2. This paper gives step-by-step instructions of the algorithms of operations in R-Tree. This helps its reader to understand R-Tree more effectively.
3. This paper completes several experiments for the performance of its different node splitting algorithms with results showed in graphs, which is both convincing and comprehensible.

Weakness
1. Though this paper provides several comparison result of its proposed algorithm, it did not provide any comparison between R-Tree and other index structures. I believe it would be more convincing if this paper provided results to show the improvement between R-Tree and the previous index structures on spatial data.
2. Though the algorithms of the R-Tree operations are detailed and clear, it would be better if they were in pseudocode.



Review 34

The paper proposed R-tree, a dynamic index structure for spatial data objects that have non-zero size. It achieves fast spatial searching and updating in multi-dimensional spaces.

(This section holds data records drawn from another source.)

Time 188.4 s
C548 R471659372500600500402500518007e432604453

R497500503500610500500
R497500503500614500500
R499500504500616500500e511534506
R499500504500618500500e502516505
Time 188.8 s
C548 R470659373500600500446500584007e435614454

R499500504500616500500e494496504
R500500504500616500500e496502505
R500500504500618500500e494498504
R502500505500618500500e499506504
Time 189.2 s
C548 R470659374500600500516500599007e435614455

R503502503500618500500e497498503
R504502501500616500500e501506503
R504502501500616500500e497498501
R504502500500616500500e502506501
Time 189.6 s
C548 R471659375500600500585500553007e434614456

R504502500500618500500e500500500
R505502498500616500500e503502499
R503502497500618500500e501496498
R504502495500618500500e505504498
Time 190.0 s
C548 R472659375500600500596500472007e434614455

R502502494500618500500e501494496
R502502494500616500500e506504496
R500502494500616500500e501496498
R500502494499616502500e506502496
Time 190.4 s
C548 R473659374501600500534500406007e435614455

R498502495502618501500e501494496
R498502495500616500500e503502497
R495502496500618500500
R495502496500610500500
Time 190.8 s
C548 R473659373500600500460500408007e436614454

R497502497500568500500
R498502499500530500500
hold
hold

Traditional one-dimensional index structures are not suitable for multi-dimensional search. Structures based on exact matching cannot achieve range searching. Those based on one-dimensional ordering, such as B+-tree, do not work in higher dimension.

The R-tree is a height-balanced tree similar to B-tree, with index records in its leaf nodes with pointers to data objects. Instead of storing one dimensional key as in B-tree, R-tree uses n-dimensional rectangle as its index. The leaf node use the smallest rectangle that contains its spatial object as the key. Each internal node stores at most M (I, child_pointer) pairs, in which the key I is the smallest rectangle that contains all keys in child, called covering rectangle.

To search the nodes that their rectangles overlaps the search rectangle S, starting from the root it recursively searches the nodes that overlaps with S, until leaf nodes are reached. Insertion and deletion are achieved similarly to B-tree through splitting nodes and condensing tree. Updating is done by deleting, updating and inserting that node. An important operation during splitting node is to divide the rectangles of that node into two groups. To achieve best performance, we need to minimize the total area of covering rectangles after splitting. The exhaustive algorithm finds minimum area in time complexity of O(2^M). There are also two approximate algorithms that takes quadratic and linear time.

The evaluation showed that R-tree configured with reasonable disk page size of 1024 byte and M=50 produce good performance. The approximate linear time split algorithm has quite good performance compared to more expensive exhaustive algorithm. Overall the investigation suggested R-tree would be suitable for spatial database systems.